I made the case that there were three different, if opaquely entangled, publishing economies at work: a ‘credibility economy’ (Mills and Robinson Reference Mills and Robinson2021), an ‘output economy’ and a ‘data economy’. The first, perhaps exemplified by journals such as Africa, is characterized by editorial curation, careful peer review and a focus on quality. The second is marked by publishing speed and volume: a culture of productivism. And the third capitalizes on the increasingly commercially valuable journal metadata that the first two produce. The elite ‘core’ African Studies journals published by Taylor & Francis provide the brand imprimatur that then attracts African authors to publish in journals such as Cogent Social Science.
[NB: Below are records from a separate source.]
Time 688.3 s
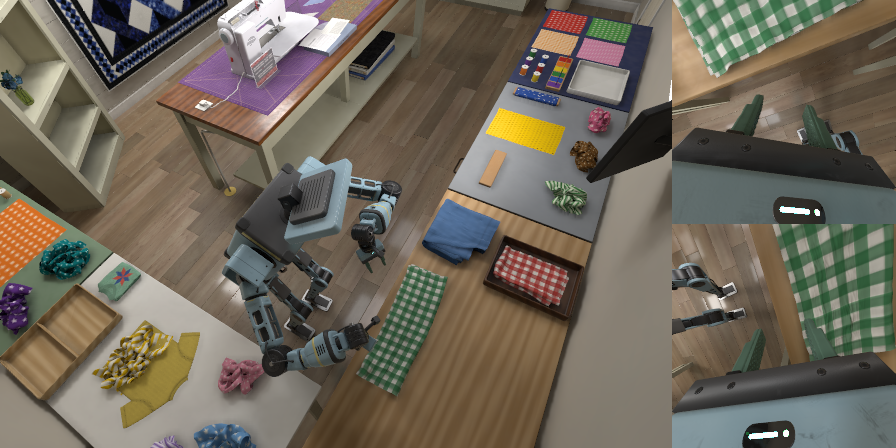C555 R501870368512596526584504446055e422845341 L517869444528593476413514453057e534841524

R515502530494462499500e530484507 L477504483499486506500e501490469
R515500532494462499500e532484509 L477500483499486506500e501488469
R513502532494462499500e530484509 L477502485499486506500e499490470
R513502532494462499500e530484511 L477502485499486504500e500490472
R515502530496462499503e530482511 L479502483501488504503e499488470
That this latter journal is listed in the two dominant citation indexes is also attractive. The publisher also has an internal ‘cascade’ system to ensure that articles rejected from the elite journals are transferred to other Taylor & Francis journals where possible. Couple this with the increasing value of research metadata itself, and it is no surprise that some see this as the rise of ‘surveillance publishing’ (Pooley Reference Pooley2022).
This is a rapidly evolving policy and funding landscape, and the attractiveness to African authors of ‘international’ journals owned by commercial publishers needs further analysis. At the same time, European policy actors, along with UNESCO and a ‘diamond Open Access movement’, continue to advocate for a community-owned, not-for-profit publishing infrastructure. They sponsored the second ‘diamond Open Access summit’ in Cape Town in December 2024. A panel at the European Conference on African Studies in Prague in 2025 will address this topic in more depth. Arowosegbe ends his piece by asking whether the future of higher education in Africa belongs to private universities. Will the future of research in Africa also belong to commercial publishers?
David Mills is Associate Professor in the Department of Education at the University of Oxford, and Director of the Centre for Global Higher Education. His most recent book is the co-authored Who Counts? Ghanaian academic publishing and global science, published Open Access by African Minds.